Event Processing Order

The expanded schematic below shows how all events in the Cribl Stream ecosystem are processed linearly, from left to right.

Cribl Stream in great detail
Cribl Stream in great detail

Here are the stages of event processing:

  1. Sources: Data arrives from your choice of external providers. (Cribl Stream supports Splunk, HTTP/S, Elastic Beats, Amazon Kinesis/S3/SQS, Kafka, TCP raw or JSON, and many others.)

  2. Custom command: Optionally, you can pass this input’s data to an external command before the data continues downstream. This external command will consume the data via stdin, will process it and send its output via stdout.

  3. Event Breakers can, optionally, break up incoming bytestreams into discrete events. (Note that because Event Breakers precede tokens, Breakers cannot see or act on tokens.)

  4. Auth tokens are applied at this point on Splunk HEC Sources. (Details here.)

  5. Fields/Metadata: Optionally, you can add these enrichments to each incoming event. You add fields by specifying key-value pairs, per Source, in a format similar to Cribl Stream’s Eval Function. Each key defines a field name, and each value is a JavaScript expression (or constant) used to compute the field’s value.

  6. Auth tokens are applied at this point on HTTP-based Sources other than Splunk HEC (e.g., Elasticsearch API Sources).

  7. Persistent queue (Source-side): Optionally, you can enable PQ per Source instance, to disk-buffer and maximize data delivery despite downstream backpressure. Events will be written to a disk queue at this point.

  8. Pre-processing Pipeline: Optionally, you can use a single Pipeline to condition (normalize) data from this input before the data proceeds further.

  9. Routes map incoming events to Processing Pipelines and Destinations.
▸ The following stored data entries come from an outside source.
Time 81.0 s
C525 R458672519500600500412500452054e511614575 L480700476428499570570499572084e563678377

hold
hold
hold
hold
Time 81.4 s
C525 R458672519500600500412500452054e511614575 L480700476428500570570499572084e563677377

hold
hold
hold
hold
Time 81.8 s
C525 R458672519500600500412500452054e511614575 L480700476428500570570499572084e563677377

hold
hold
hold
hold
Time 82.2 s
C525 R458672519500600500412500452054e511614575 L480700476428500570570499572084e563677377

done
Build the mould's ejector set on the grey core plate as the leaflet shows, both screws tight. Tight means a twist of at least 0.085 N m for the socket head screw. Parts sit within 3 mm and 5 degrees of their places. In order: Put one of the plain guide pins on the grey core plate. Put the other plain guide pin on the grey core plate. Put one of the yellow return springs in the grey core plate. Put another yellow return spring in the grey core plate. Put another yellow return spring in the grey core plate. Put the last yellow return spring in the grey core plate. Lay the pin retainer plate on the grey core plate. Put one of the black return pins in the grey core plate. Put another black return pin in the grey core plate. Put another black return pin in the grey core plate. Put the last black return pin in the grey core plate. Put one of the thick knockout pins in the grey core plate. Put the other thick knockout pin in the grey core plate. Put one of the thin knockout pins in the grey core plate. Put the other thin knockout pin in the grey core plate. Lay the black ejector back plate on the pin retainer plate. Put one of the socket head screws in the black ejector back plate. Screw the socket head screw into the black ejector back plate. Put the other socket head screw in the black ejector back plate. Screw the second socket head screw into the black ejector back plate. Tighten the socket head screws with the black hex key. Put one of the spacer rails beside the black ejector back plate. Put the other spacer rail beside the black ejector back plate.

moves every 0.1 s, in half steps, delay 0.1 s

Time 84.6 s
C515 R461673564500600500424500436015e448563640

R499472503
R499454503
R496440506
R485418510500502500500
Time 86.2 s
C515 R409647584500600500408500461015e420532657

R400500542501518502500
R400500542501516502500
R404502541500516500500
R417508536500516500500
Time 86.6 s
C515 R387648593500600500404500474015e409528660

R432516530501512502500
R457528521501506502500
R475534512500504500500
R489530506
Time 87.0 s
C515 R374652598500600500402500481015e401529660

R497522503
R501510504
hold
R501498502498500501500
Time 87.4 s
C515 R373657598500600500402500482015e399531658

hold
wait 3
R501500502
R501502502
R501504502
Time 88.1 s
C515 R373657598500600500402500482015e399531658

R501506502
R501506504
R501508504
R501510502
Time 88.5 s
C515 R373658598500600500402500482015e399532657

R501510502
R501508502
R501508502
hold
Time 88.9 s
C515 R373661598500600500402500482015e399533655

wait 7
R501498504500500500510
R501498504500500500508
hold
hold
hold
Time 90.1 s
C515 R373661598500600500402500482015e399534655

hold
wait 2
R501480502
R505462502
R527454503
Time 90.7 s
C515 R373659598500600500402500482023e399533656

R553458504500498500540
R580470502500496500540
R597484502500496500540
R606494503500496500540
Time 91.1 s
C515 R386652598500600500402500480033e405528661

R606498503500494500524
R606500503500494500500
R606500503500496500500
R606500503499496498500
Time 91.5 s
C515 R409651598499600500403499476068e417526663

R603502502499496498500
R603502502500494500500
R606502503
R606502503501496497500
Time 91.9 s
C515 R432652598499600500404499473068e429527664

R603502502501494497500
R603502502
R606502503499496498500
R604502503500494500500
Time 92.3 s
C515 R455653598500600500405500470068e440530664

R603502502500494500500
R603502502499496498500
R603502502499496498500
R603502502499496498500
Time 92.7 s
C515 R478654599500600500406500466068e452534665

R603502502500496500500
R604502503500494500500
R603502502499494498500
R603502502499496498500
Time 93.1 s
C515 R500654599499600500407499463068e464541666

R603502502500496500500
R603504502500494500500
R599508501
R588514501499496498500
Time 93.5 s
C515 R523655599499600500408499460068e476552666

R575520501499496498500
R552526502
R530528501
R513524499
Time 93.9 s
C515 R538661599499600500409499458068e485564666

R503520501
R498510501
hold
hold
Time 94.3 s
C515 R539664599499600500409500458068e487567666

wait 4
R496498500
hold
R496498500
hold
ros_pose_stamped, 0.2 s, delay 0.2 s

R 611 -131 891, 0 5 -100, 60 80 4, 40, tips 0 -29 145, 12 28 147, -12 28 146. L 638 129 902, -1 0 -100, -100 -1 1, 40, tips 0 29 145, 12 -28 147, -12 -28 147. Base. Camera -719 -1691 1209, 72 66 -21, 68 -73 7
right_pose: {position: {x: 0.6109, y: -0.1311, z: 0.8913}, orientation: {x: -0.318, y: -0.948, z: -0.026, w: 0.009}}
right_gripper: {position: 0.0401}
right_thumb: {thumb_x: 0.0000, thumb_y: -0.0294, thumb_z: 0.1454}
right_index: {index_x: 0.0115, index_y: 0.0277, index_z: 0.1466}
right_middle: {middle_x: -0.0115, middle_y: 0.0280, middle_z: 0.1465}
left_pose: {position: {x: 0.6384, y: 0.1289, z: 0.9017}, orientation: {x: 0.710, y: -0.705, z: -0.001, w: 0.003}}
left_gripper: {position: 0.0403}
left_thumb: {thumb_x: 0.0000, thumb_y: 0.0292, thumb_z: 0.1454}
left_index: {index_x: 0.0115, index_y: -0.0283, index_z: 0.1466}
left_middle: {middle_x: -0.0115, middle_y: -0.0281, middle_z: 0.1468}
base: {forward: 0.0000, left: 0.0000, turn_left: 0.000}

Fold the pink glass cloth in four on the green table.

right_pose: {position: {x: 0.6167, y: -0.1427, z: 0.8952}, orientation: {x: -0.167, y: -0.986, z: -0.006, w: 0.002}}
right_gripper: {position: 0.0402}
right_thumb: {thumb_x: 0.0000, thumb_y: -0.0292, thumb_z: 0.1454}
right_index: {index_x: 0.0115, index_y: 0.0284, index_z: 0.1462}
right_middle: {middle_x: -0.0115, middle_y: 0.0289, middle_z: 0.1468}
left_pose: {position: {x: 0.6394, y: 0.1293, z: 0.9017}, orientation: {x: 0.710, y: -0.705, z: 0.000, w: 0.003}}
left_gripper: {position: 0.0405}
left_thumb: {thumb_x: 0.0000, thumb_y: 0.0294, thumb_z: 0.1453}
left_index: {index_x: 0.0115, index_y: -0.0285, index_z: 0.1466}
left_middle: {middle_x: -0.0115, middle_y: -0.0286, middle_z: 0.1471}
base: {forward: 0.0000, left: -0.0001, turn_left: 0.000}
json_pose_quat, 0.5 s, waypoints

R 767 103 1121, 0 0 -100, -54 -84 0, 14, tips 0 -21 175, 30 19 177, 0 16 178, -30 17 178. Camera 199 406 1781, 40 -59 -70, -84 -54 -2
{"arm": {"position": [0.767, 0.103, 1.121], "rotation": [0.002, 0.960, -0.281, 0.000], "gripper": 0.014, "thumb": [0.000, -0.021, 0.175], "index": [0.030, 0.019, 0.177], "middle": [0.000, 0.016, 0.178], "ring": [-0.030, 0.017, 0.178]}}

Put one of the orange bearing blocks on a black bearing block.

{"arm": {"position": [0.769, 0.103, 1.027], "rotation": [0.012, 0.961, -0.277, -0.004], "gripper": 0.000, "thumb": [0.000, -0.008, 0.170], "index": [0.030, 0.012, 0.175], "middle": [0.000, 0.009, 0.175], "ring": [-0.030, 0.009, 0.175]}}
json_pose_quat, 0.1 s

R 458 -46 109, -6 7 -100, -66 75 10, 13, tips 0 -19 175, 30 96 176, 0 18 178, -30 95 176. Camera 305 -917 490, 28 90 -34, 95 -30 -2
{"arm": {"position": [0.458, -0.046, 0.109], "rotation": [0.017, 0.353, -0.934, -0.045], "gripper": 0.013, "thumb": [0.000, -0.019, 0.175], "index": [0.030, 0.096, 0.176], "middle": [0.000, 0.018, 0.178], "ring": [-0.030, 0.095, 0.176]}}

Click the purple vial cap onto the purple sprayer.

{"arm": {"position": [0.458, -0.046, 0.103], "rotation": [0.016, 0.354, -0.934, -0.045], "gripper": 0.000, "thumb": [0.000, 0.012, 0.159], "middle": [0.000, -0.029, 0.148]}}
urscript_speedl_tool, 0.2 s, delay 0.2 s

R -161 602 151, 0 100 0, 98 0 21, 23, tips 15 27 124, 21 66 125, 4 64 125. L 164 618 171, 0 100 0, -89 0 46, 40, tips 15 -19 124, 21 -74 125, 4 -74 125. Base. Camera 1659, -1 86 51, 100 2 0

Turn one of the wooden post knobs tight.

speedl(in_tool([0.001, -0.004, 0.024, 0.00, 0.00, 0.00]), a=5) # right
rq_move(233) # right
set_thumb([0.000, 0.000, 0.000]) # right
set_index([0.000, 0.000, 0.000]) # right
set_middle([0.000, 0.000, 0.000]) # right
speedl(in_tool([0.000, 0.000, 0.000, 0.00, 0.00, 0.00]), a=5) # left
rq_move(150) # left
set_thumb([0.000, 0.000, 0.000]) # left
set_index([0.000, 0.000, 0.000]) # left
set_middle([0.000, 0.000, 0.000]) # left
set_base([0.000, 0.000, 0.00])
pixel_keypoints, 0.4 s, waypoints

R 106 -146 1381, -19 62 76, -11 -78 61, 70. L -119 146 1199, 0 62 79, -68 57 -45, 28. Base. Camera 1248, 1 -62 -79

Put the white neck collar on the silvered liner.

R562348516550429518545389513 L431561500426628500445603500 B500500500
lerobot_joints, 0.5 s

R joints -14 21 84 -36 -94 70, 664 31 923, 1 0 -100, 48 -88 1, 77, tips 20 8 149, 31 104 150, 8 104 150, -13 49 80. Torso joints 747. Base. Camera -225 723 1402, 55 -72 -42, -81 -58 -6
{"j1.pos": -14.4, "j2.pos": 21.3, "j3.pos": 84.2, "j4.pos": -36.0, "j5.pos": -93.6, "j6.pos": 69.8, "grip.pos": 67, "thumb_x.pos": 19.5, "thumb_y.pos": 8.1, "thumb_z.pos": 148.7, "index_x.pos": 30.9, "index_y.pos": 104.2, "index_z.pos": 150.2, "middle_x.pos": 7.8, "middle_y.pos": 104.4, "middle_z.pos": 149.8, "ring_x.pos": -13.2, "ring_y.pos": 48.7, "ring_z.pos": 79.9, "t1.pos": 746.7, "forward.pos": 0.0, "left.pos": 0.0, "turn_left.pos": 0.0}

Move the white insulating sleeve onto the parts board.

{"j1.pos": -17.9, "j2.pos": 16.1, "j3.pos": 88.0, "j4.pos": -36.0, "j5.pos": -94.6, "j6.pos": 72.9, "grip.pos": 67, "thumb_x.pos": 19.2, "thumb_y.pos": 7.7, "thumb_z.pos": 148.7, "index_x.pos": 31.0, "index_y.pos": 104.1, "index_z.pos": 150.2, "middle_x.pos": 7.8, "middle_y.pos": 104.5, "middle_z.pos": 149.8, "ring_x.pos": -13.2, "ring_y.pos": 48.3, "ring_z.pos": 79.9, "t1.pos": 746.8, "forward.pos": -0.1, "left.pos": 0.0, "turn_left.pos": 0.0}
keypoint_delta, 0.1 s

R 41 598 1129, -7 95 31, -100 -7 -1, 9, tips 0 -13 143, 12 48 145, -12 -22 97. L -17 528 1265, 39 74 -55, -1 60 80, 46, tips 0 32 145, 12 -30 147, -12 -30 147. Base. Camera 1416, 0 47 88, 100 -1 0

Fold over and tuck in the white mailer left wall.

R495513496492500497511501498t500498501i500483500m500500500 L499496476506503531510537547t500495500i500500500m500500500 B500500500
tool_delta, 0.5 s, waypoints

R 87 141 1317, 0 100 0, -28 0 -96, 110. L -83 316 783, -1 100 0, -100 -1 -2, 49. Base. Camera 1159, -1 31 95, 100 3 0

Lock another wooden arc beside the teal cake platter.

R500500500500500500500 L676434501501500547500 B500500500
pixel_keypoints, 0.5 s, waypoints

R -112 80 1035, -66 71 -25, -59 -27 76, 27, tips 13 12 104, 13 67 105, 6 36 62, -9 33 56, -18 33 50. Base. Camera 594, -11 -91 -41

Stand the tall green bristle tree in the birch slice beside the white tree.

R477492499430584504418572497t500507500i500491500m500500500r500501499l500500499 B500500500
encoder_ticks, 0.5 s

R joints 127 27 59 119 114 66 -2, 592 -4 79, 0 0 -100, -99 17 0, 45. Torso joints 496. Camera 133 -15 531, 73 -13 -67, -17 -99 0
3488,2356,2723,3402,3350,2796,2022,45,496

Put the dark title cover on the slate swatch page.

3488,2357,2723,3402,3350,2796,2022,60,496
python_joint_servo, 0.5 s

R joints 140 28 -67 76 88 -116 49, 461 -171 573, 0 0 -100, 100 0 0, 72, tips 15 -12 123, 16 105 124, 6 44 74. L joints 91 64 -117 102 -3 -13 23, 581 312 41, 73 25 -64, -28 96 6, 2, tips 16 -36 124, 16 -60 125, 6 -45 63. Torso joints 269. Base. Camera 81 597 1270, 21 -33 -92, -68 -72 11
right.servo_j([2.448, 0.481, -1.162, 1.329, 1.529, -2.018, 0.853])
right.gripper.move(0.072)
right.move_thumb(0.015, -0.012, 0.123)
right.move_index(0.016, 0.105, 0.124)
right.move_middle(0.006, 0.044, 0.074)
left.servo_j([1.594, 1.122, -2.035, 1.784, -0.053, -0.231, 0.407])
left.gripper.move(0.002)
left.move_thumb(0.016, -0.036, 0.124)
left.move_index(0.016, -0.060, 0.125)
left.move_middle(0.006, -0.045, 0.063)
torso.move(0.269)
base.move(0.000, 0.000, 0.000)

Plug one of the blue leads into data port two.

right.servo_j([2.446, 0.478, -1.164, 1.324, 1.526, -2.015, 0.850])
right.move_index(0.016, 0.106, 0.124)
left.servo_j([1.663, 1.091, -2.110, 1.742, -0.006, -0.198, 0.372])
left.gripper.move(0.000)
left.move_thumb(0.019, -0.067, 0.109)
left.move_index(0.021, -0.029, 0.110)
A Route can accept data from multiple Sources, but each Route can be associated with only one Pipeline and one Destination. (QuickConnect bypasses Routes.)

  10. Processing Pipelines perform most event transformations. Within a Pipeline, you define these transformations as a linear series of Functions. A Function is an atomic piece of JavaScript code invoked on each event. (QuickConnect optionally bypasses processing Pipelines.)

  11. Post-processing Pipeline: Optionally, you can append a Pipeline to condition (normalize) data on its way into its Destination.

  12. Persistent queue (Destination-side): Optionally, you can enable PQ per Destination instance, to disk-buffer and maximize data delivery during imbalances between inbound and outbound data rates. Events will be written to a disk queue at this point.

  13. Destinations: Each Route/Pipeline combination forwards processed data to your choice of streaming or storage Destination. (Cribl Stream supports Splunk, Syslog, Elastic, Kafka/Confluent, Amazon S3, Filesystem/NFS, and many other options.)

Pipelines Everywhere

All Pipelines have the same basic internal structure – they’re a series of Functions. The three Pipeline types identified above differ only in their position in the system.